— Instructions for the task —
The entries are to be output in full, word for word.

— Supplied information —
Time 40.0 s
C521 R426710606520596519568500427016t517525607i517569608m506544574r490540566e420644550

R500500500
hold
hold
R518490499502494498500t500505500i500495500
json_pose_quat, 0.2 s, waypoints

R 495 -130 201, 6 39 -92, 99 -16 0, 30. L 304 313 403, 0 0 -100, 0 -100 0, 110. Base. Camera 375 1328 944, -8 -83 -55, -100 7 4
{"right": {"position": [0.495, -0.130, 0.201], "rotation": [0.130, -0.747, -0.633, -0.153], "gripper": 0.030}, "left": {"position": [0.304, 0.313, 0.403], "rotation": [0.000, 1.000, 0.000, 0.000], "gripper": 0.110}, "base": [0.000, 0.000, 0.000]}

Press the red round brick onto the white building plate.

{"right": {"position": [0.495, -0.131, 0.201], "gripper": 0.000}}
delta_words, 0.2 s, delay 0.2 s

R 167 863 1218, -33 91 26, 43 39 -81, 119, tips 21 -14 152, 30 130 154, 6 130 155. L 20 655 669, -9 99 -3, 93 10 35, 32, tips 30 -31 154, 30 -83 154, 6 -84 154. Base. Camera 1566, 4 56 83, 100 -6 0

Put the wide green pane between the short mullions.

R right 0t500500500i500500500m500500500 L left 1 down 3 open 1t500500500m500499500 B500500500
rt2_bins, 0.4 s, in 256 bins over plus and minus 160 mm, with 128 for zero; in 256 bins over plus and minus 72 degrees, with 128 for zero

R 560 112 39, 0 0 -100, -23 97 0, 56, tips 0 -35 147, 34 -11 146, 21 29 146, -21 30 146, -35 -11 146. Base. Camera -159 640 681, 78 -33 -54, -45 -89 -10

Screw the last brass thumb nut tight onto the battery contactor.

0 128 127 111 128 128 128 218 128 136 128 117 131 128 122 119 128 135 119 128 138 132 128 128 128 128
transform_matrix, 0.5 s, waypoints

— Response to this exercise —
Time 40.0 s
C521 R426710606520596519568500427016t517525607i517569608m506544574r490540566e420644550

R500500500
hold
hold
R518490499502494498500t500505500i500495500
json_pose_quat, 0.2 s, waypoints

R 495 -130 201, 6 39 -92, 99 -16 0, 30. L 304 313 403, 0 0 -100, 0 -100 0, 110. Base. Camera 375 1328 944, -8 -83 -55, -100 7 4
{"right": {"position": [0.495, -0.130, 0.201], "rotation": [0.130, -0.747, -0.633, -0.153], "gripper": 0.030}, "left": {"position": [0.304, 0.313, 0.403], "rotation": [0.000, 1.000, 0.000, 0.000], "gripper": 0.110}, "base": [0.000, 0.000, 0.000]}

Press the red round brick onto the white building plate.

{"right": {"position": [0.495, -0.131, 0.201], "gripper": 0.000}}
delta_words, 0.2 s, delay 0.2 s

R 167 863 1218, -33 91 26, 43 39 -81, 119, tips 21 -14 152, 30 130 154, 6 130 155. L 20 655 669, -9 99 -3, 93 10 35, 32, tips 30 -31 154, 30 -83 154, 6 -84 154. Base. Camera 1566, 4 56 83, 100 -6 0

Put the wide green pane between the short mullions.

R right 0t500500500i500500500m500500500 L left 1 down 3 open 1t500500500m500499500 B500500500
rt2_bins, 0.4 s, in 256 bins over plus and minus 160 mm, with 128 for zero; in 256 bins over plus and minus 72 degrees, with 128 for zero

R 560 112 39, 0 0 -100, -23 97 0, 56, tips 0 -35 147, 34 -11 146, 21 29 146, -21 30 146, -35 -11 146. Base. Camera -159 640 681, 78 -33 -54, -45 -89 -10

Screw the last brass thumb nut tight onto the battery contactor.

0 128 127 111 128 128 128 218 128 136 128 117 131 128 122 119 128 135 119 128 138 132 128 128 128 128
transform_matrix, 0.5 s, waypoints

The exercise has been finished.